<南風>奥尻の恩を福島で返す


この記事を書いた人 Avatar photo 琉球新報社

 7月12日、200人以上が亡くなった北海道南西沖地震から26年が経った。昨年8月、当時20歳だった浅利勇二さん(46)に奥尻島を案内してもらい、震災当時の話を聞いた。

 1993年(平成5年)7月12日午後10時17分、マグニチュード7・8の地震が発生。この世の終わりかと思った。浅利さんは、父と義理の兄を津波で亡くした。父は今も見つかっていない。津波は地震発生から7分という短い時間で島を襲った。時速500キロの速さで。

 避難所の生活は苦しかった。プライバシーも無かった。ようやく仮設住宅へ移った。薄い壁はストレスを高めた。浅利さんは奥尻島復興のために、コンクリートミキサー車の運転手になった。故郷は、世界の支援を受けて蘇(よみがえ)った。その後結婚して函館に移った。

 2011年3月11日「東日本・津波・原発事故大震災」が発生。浅利さんは10日後、トラックに畳と支援物資を積んで、宮城県沿岸部を回った。その時初めて、福島県でも津波の被害が大きかった事実を知った。北海道では、原発事故しか伝えられていなかった。

 浅利さんは、東北の震災から2年後の13年4月、函館の会社を辞めた。「地震・津波・原発事故で苦しんでいる福島県の復興の力になりたい」と。妻の陽子さんは「私は行かない」と即答した。原発事故による放射能が気になったからだ。

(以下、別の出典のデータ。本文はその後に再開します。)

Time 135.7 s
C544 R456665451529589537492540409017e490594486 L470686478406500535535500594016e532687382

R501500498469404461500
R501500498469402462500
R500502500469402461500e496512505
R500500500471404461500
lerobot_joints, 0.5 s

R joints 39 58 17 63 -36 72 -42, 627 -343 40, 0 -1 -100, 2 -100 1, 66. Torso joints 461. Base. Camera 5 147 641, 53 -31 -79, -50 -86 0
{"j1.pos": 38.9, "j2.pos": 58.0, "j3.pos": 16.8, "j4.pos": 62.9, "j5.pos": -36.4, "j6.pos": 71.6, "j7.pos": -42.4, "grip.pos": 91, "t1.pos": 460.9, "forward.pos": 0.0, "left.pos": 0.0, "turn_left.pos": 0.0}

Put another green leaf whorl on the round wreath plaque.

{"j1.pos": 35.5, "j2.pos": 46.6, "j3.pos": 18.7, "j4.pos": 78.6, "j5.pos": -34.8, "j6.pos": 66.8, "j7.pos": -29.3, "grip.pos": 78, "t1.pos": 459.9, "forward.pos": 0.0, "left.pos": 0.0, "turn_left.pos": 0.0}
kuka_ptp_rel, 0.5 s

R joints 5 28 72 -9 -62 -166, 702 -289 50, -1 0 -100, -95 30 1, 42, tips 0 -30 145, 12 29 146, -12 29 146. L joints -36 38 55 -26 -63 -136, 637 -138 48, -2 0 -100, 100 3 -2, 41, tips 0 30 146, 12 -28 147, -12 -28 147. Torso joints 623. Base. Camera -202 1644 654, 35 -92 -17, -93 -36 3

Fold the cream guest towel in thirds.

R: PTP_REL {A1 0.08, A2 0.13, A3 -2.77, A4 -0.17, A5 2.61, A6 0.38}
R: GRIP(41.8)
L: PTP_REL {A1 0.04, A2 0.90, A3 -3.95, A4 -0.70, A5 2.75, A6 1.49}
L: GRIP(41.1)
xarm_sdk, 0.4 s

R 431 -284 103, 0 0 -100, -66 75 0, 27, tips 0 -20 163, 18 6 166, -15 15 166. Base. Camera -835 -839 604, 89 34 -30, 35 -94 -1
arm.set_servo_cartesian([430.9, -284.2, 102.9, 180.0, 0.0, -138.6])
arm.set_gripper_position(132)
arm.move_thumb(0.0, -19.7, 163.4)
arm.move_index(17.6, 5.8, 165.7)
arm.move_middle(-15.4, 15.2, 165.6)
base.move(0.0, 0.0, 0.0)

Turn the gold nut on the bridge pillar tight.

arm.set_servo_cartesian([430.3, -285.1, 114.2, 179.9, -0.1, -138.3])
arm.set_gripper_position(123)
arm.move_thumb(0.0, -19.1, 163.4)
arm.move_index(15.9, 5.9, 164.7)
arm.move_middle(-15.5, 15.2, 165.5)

 浅利さんが福島に行く3日前、陽子さんは、函館の介護老人ホームを退職。5月3日、2人は軽自動車で福島県いわき市を目指した。浅利さんは今、トラックドライバーとして福島復興のためにハンドルを握っている。浅利さんが言った。「3年前に亡くなった母の口癖は、『地震が起きたら、逃げるが勝ち』。それを全国の人に知ってほしい。奥尻の教訓として」。2人の復興支援は7年目に入った。